Some items I found interesting, in no particular order:
- How did the rating agencies mess up so badly? (The New York Times): An article looking into Moody's and how it was culpable (incompetent?) in the credit meltdown.
- Review of the book, Dubai: Vulnerability of Success by Christopher Davidson (The New York Times): Long-time readers of this blog may notice that I have an interest in Dubai so I tend to read articles related to it. NYT reviews a book that raises the serious issues that Dubai needs to overcome if it is to succed in the future. It seems that this book does not touch on the greatest threat to Dubai, the real estate bubble, and, instead, touches on social and political issues that are far more important in the long run: "He warns of possible laborers’ protests against low wages and unsafe work sites, a potential backlash against the flowing alcohol, the gambling, the low attendance at mosques and a declining use of Arabic without full fluency in English. He also treats of smuggling, shady arms dealing, money laundering and human trafficking of girls and women from around Asia. International pressures, Mr. Davidson writes, have led the U.A.E. to pass new laws and tighten regulations. Still, these issues are generally overlooked in the gleaming Dubai brand cultivated by the emirate’s boosters. For Mr. Davidson, Dubai’s greatest weakness lies in its autocratic governing system."
- Will oil keep falling? (The Economist): The Economist has the dubious distinction of asking if are drowning in oil right near the bottom (Drowing in Oil? March 4, 1999) so it's somewhat humourous to see it asking if oil will decline even if OPEC keeps cutting production. Unlike the 1999 oil call, when I wasn't really investing and it wouldn't have been contrarian to be asking if oil can drop further when it was trading at multi-decade lows, I am tempted to think it may be onto something this time. I have no strong opinion of whether oil will fall further but there is little to convince me that oil prices will rise materially in the future (actually there is one bullish justification for commodites that I have seen and it comes from some radical view of Jeremy Grantham and I'll write a future post about it.) Anyway, the collapse is oil prices is having a massively positive impact on the world's economies, except the oil producers of course (net-net it's a positive.) If you think the GDP numbers coming out of USA, Canada, China, and others, are very bad, imagine if oil was still $140.

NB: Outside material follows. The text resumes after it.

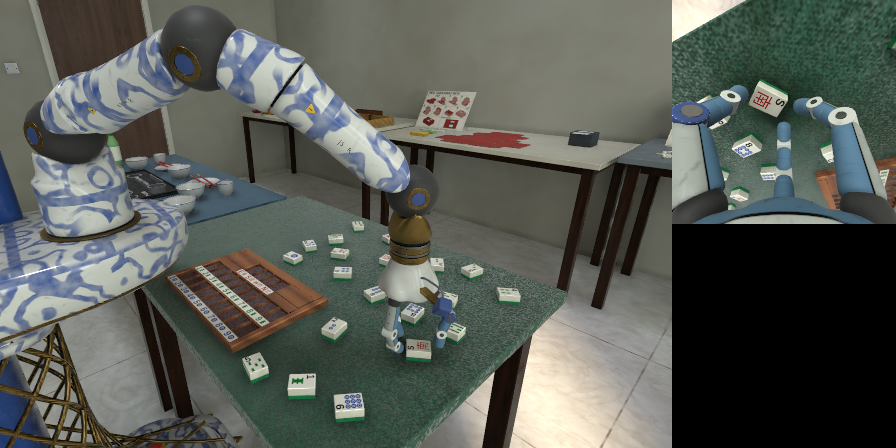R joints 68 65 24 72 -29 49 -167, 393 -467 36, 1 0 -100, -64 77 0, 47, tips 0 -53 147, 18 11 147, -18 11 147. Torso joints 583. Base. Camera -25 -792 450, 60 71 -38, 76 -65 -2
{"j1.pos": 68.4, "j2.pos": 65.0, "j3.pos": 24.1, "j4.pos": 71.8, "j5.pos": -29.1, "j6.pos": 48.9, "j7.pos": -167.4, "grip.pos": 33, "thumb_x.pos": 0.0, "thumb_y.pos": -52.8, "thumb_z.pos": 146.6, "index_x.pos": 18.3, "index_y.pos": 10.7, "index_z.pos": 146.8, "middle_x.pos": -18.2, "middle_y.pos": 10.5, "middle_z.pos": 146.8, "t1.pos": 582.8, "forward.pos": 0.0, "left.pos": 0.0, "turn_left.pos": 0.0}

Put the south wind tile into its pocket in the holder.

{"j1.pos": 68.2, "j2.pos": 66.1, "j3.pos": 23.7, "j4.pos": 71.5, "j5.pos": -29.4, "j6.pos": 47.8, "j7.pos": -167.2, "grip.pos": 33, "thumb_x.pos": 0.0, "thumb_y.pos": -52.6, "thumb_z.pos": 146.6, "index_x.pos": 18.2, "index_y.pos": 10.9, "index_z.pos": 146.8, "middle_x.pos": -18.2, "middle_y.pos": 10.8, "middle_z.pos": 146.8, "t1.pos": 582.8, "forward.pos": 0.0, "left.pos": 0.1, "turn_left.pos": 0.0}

- America and The Downside of Privatized Healthcare (The New York Times): This is just a news story and isn't investing-related. The linked story talks about people losing their healthcare due to job losses. This is one of the big downsides of America's healthcare system, which is essentially privatized (although it still pays a big chunk in certain conditions.) If you lose your job, you are toast; and I remember reading somewhere that a very large number of people who default on their homes do so due to healthcare affordability issues (note that this is a general comment and probably doesn't apply to the current housing situaiton which is abnormal.) I don't know the exact rules but various governments in the US do provide healthcare coverage for those that cannot afford it. I'm not sure what the rules are but I suspect it doesn't cover the middle class (I remember reading some stories (this pertains to the legal system; not healthcare) about how, some middle class citizens in Canada were being bankrupted by the legal system due to the extremely high costs; but if you were poor or working poor, you did fine because the government would pay the bills.) I don't have a strong opinion of whether socialied healthcare is necessarily better but one of the benefits is that citizens can act independently and don't have to depend on their jobs.
- Warren Buffett's four famous market calls in 1974, 1979, 1999, 2008 (Contrarian Investing Blog; original source: Tilson Funds): The 1999 article is a must-read in order to understand Buffett's macro thinking. He rarely makes macro calls and isn't very good at it but he knows when valuations are extreme. The 1979 article is also worth checking out.
- Learning from mistakes with financial statement analysis (Old School Value): As you may know by now, I'm way more macro-oriented and hence is not a clasic value investor. When I do look at financials I take a cursory glance and simplify as much as possible. However, becoming an expert on financial statments is a more surer path towards wealth. Jae Jun goes over a mistake he made with one of his investments in this blog entry.
- Tanta of CalculatedRisk passes away due to ovarian cancer (Calculated Risk): It's always sad to see such a talented person pass away at a young age :( For those not familiar, Tanta, an extremely talented blogger, was a contributor to the excellent and, bearish-oriented, Calculated Risk blog. She had been battling cancer for a while and, even through that ordeal, wrote numerous detailed articles about housing. I don't think Calculated Risk will ever be the same... Tanta will be immortalized with her famous words: We're all subprime now.